Resta che l’intercettazione che la riguarda è antipatica. O no?
«Guardi, io non ho nulla da nascondere e mi rendo responsabile di ogni cosa che dico. Purché contestualizzata. Tra l’altro, io non ero l’intercettato. A noi tutto è stato notificato come eventuale parte offesa».
E non si è arrabbiato perché le conversazioni sono state rese pubbliche?
«Con rassegnazione, devo prendere atto che sono state diffuse intercettazioni che non potevano esser diffuse. In questo paese, ormai la normalità».
Ma quel «stiamo per portarlo allo schianto» che cosa significa?

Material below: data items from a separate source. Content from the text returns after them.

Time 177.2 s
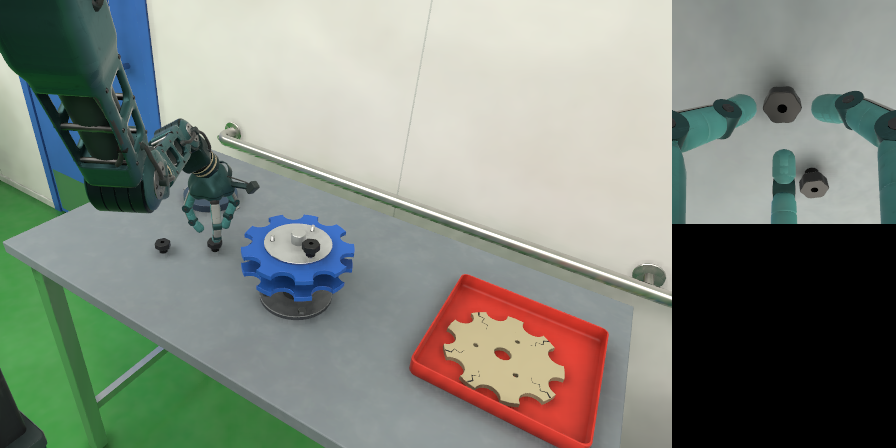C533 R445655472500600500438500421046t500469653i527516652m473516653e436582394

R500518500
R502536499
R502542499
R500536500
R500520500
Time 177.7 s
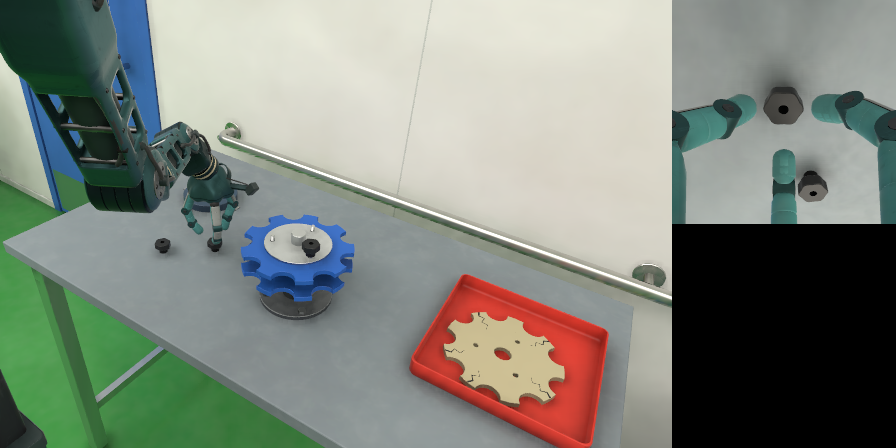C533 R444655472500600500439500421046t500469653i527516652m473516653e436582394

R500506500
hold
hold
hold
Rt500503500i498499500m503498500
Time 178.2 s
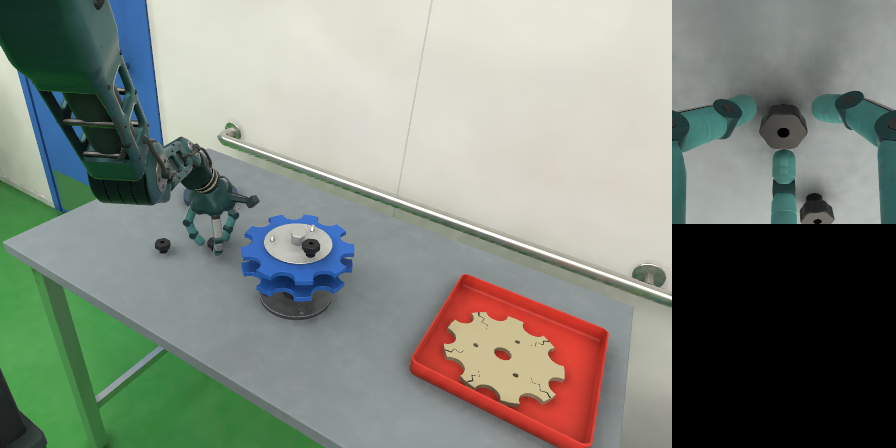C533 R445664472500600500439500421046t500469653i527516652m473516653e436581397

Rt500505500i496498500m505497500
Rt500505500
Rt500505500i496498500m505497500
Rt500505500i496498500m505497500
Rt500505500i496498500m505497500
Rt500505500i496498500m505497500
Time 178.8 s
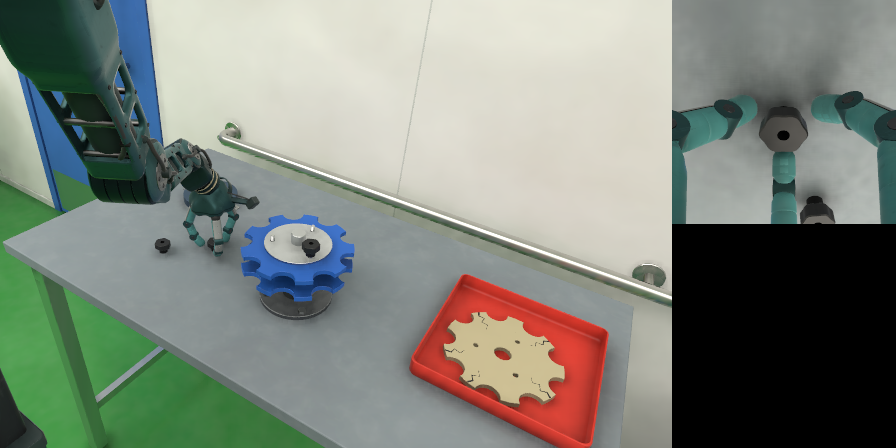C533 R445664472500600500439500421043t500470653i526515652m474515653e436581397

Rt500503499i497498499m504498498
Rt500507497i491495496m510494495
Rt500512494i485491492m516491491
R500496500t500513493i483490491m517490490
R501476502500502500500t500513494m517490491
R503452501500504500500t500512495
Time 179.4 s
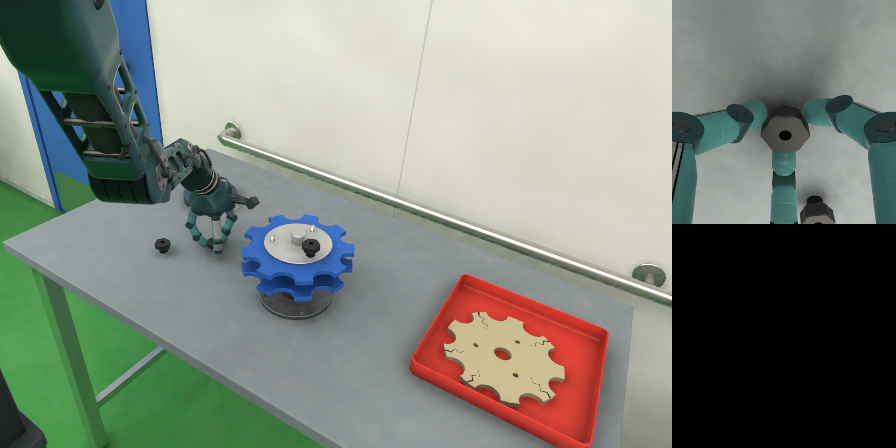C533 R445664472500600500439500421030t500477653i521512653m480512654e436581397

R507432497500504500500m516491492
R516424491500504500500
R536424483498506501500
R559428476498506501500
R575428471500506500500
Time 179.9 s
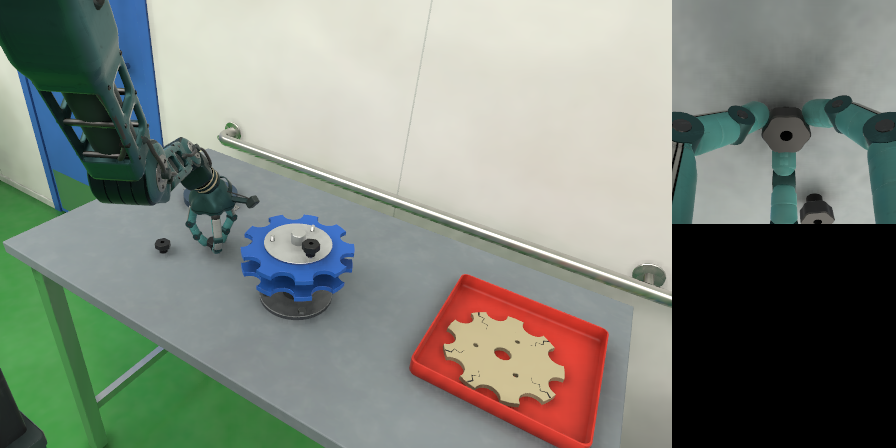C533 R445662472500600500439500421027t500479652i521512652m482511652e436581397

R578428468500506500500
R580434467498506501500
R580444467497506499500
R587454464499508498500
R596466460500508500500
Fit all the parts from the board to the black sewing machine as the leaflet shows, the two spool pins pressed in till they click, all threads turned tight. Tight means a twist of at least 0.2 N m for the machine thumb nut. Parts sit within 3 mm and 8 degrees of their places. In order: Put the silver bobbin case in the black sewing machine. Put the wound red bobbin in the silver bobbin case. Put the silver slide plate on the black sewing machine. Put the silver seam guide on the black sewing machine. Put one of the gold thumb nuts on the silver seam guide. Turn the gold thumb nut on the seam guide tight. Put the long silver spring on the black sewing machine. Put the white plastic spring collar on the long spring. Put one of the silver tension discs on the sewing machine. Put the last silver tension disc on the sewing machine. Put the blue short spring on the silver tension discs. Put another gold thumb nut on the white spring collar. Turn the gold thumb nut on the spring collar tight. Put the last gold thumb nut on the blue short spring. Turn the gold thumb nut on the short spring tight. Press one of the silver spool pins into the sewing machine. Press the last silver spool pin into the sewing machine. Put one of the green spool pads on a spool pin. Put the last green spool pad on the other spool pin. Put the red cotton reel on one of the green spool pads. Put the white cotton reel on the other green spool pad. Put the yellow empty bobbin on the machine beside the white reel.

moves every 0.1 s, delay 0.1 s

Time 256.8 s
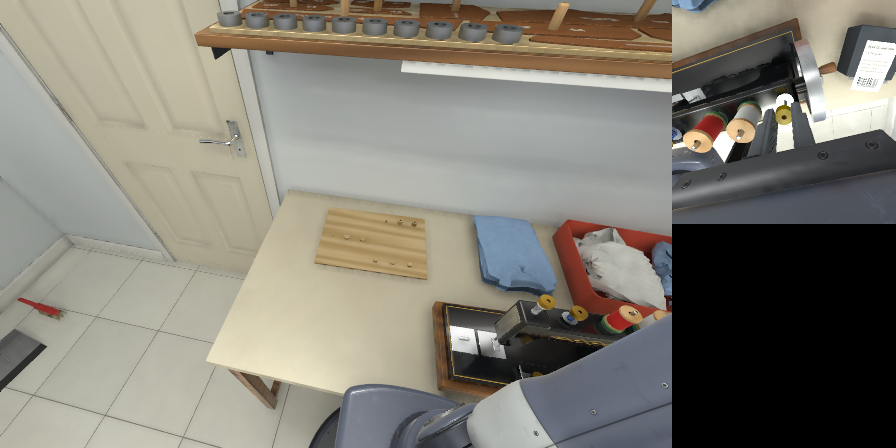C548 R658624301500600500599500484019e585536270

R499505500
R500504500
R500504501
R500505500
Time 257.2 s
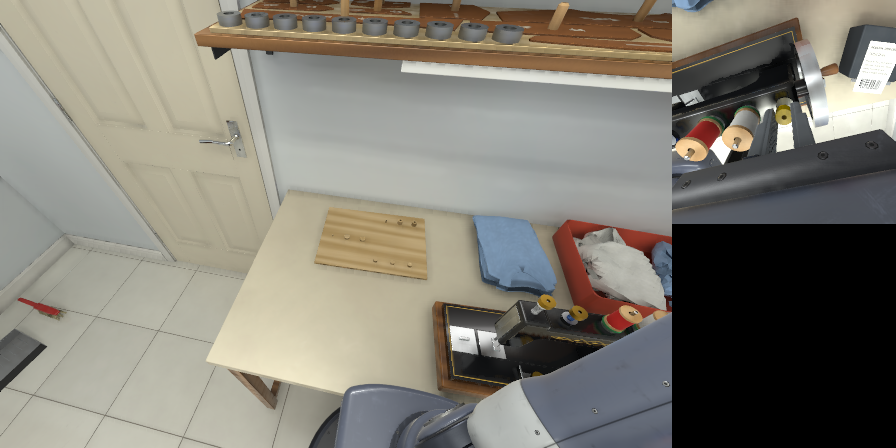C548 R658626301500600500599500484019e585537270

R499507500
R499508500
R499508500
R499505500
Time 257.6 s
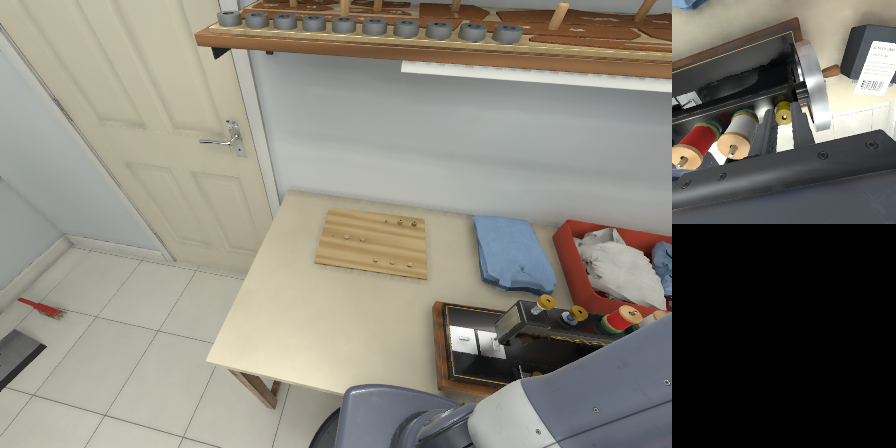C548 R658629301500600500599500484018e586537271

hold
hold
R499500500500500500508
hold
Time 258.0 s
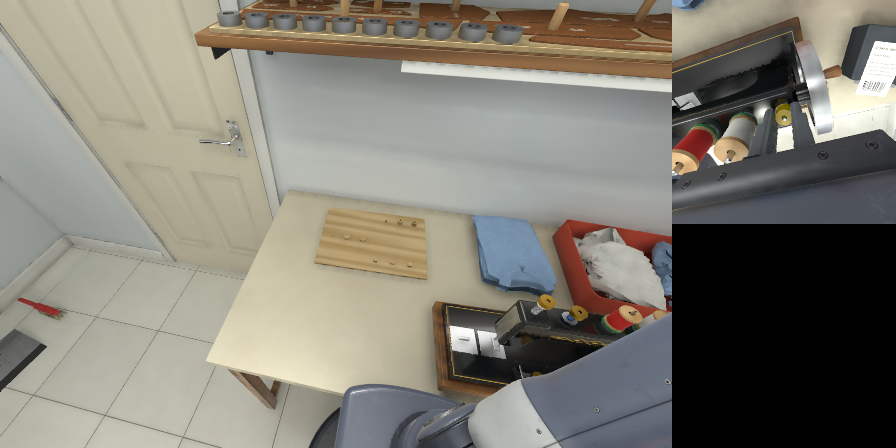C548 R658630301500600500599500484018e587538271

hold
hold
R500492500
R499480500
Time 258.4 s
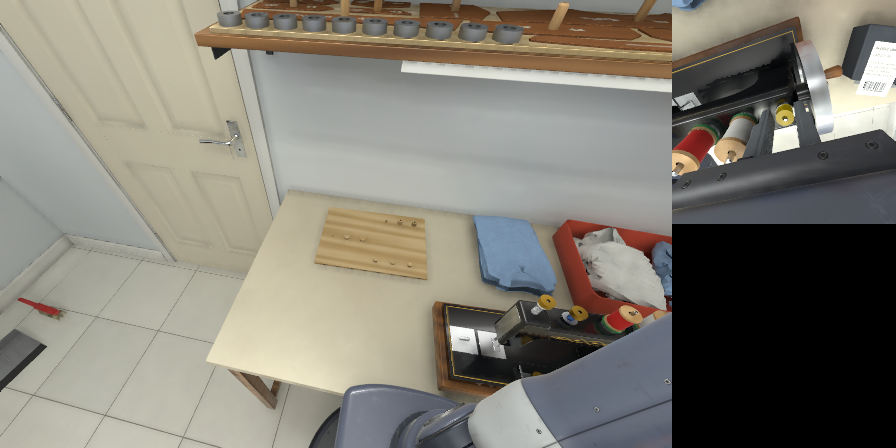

«Significa che lui sosteneva di essere stato denunciato dalla Regione. Ne è partito un dibattito sui giornali molto importante, che ha coinvolto anche il Senato accademico di Padova. Nonostante noi avessimo detto che non era vero, la polemica proseguiva. E dunque, il linguaggio in una conversazione privata può essere stato un po’ forte, ma significa semplicemente quello: che andando a vedere le carte, il professor Crisanti ci avrebbe dovuto dar ragione. Non era una denuncia».
E perché si è arrabbiato con i dirigenti che hanno precisato che non c’era alcuna denuncia nei confronti di Crisanti?
«Per lo stesso motivo. Se lui andava avanti con il dire che noi lo avevamo denunciato, veniva fuori il problema e si sarebbe visto che non c’era niente. Ma i miei han detto di no, che la denuncia non c’era e dunque tutto si è chiuso».
Alla procura, dunque, avete mandato un esposto?
«Alla procura non abbiamo mandato un esposto, ma credo bancali interi di materiali. Ovviamente non sul professor Crisanti: ogni volta che sorgevano contestazioni o perplessità sulle scelte dei tecnici di sanità pubblica, abbiamo provveduto a informare l’autorità giudiziaria delle fonti scientifiche a supporto delle scelte. E questo è accaduto sin dal febbraio 2020».